Am I ready to return to work? Assisting cancer survivors to determine work readiness.

PURPOSE: A critical initial step in work re-entry involves the determination of work readiness. Cancer survivors have requested increased health care provider involvement in their work readiness decisions. However, there has been no exploration of current practices in determining work readiness, and thus no specific recommendations regarding how to assist survivors in answering the question: Am I ready to return to work? METHODS: To explore return to work following cancer and the workplace supports survivors require, we completed an exploratory qualitative study. We conducted semi-structured interviews with (i) cancer survivors (n = 16) and (ii) health care/vocational service providers (n = 16). Data were analyzed using thematic analysis. Themes specific to work readiness are discussed. RESULTS: Three key processes were deemed relevant to determining work readiness by health care providers and survivors: (1) assessing functional abilities in relation to job demands; (2) identifying survivor strengths and barriers to return to work; and (3) identifying supports available in the workplace.
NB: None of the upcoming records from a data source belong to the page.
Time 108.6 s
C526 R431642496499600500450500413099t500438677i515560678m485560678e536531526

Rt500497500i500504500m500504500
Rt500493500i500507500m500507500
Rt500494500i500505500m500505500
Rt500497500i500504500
Challenges to work readiness determinations, were described by survivors and providers, related to: (i) the complexity of cancer, (ii) the accuracy of work readiness determinations, and (iii) the lack of established processes for addressing work goals. CONCLUSIONS: Health care providers need to work collaboratively with survivors to determine if they are physically, cognitively, and emotionally ready to return to work, and with workplaces to determine if they are prepared to provide the necessary supports. Further stakeholder collaboration is also warranted. IMPLICATIONS FOR CANCER SURVIVORS: Supports from health care providers in determining work readiness can ensure survivors do not return to work either "too early" or "too late."